United States v. Bodkins, 60 MJ 322 (the responsibility of the convening authority to complete post-trial processing in a timely fashion is not dependent upon a request to do so from the accused).

 

(a court of criminal appeals must review the record in each case referred to it and may affirm only such findings of guilty and the sentence or such part or amount of the sentence as it finds correct in law and fact and determines, on the basis of the entire record, should be approved; in performing its affirmative obligation to consider sentence appropriateness, the court must take into account all the facts and circumstances reflected in the record, including any unexplained and unreasonable post-trial delay).

 

(where the post-trial processing of a case is unreasonable, unexplained, and dilatory, the court of criminal appeals erred in asserting that the defense was required to ask for timely processing, and that failure to do so waived any right to relief).

 

(under United States v.

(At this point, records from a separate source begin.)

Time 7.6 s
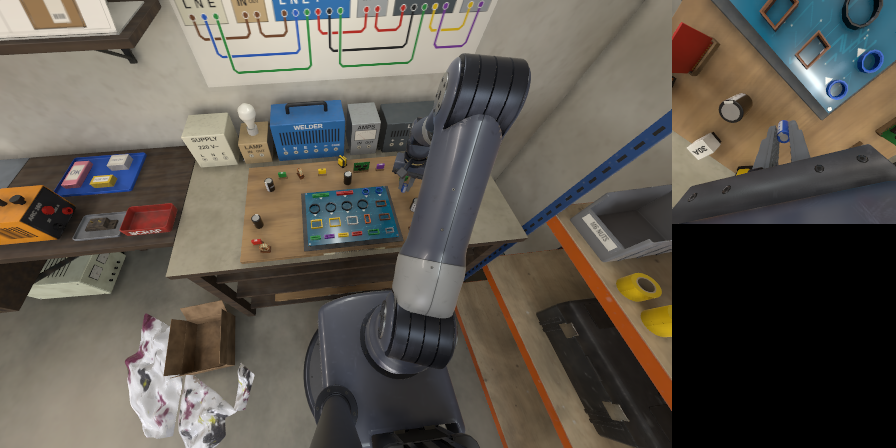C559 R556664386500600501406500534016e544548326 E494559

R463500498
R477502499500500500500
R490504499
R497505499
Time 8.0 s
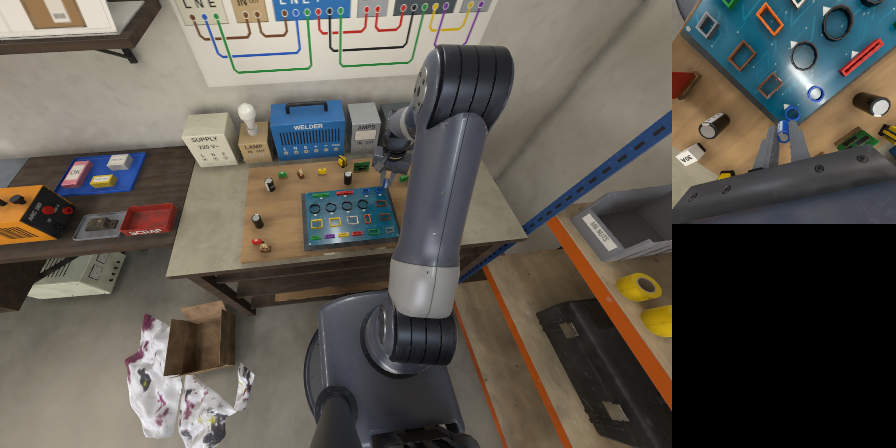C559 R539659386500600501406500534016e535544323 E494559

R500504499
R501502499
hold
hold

Tardif, 57 M.J. 219 (C.A.A.F. 2002), the court of criminal appeals has broad discretion to grant or deny relief for unreasonable or unexplained post-trial delay, and a finding of specific prejudice is not required; the court has discretion to take into account the impact -- or lack thereof -- of any delay on the accused; in so doing, the court may consider the absence of a defense request for action as one factor among other considerations in assessing the impact of delay in a particular case, but it may not elevate that factor into the conclusive basis for denying relief by using the mere absence of a request to find waiver). 

 

(the court of criminal appeals may rely upon continuing eligibility for limited military benefits as a factor in assessing the impact of post-trial delay, but it must do so in a manner that focuses on the circumstances of the particular case; because post-trial processing entails continuing eligibility for benefits in all cases, it is not appropriate to rely on the availability of benefits as a basis for denying relief in a particular case without relating it to the circumstances of the accused in that case). 

 

United States v. Oestmann, 61 M.J. 103 (in the course of addressing the issue of timely appellate review and finding that appellant had failed to show that the delay was unreasonable, the court below commented that appellant did not raise the issue before the convening authority acted; however, the timeliness issue did not involve the period preceding the convening authority’s action; rather, the issue involved the period after the convening authority acted -- the unexplained and unusual period of more than one year and five months to accomplish the routine, nondiscretionary, ministerial task of transmitting the record from the convening authority to the appellate review activity; because the court below did not focus on the relevant period of delay, we decline to rely on the court’s conclusion that relief would not be warranted for unreasonable and unexplained delay and remand it to the lower court for further review of the sentence under Toohey, Diaz, Tardif, and Jones). 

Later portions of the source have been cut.